Because the seeds of these trees travel a long way from South America to Europe and then to Australia, they are dead.

In 1868, Guilfoyle's Exotic Nursery gardeners in Double Bay successfully produced the first native jacaranda seedlings in a very complex way.

He then began selling blue couplets to private buyers in his nursery.

Blue couplets are widely grown in New and Kunzhou in the late 19th and early 20th centuries.

Some district boards even sent the trees to residents to plant near their homes.

The most famous place in Xinzhou is the small town of Grafton..

Since 1879, they have widely planted blue-flowered couplets in the streets near Grafton through Parliament.

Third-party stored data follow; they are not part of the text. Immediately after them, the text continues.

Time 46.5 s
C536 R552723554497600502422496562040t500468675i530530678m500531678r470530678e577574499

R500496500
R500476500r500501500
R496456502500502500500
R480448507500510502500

The Grafton Parliament plans to plant blue-flowered couplets on the local boulevard to shade and beautify the streets.

The local government and seed merchants and nursery owner Henry Volkers signed a contract to provide saplings.

After that, around 1920, it became a place where blue-flowered couplets bloomed on every avenue, and it was a very famous place.

Since 1935, the Grafton District Government has decided to hold annual blue-and-white couplets here.

Sydney's most famous blue-flowered couplets are the blue-flowered couplets at the University of Sydney.

The jacaranda tree is planted at the University of Sydney near its main quadrilateral sand-rock building.

(pity: the famous jacaranda tree at the University of Sydney fell overnight)

The first blue-flowered couplet at the University of Sydney was planted by German professor Eben Gowrie Waterhouse in 1927.

Eben Waterhouse is a famous camellia expert, but he thinks that if the university grows blue-flowered couplets, it can become a courtyard with ornamental plants that attract people to come here.

Students at the University of Sydney have a superstition about the jacaranda trees. If you haven't studied seriously before the jacaranda blossoms, you will fail in the final exam.

Grafton's blue-and-white couplets start this weekend until Nov. 6.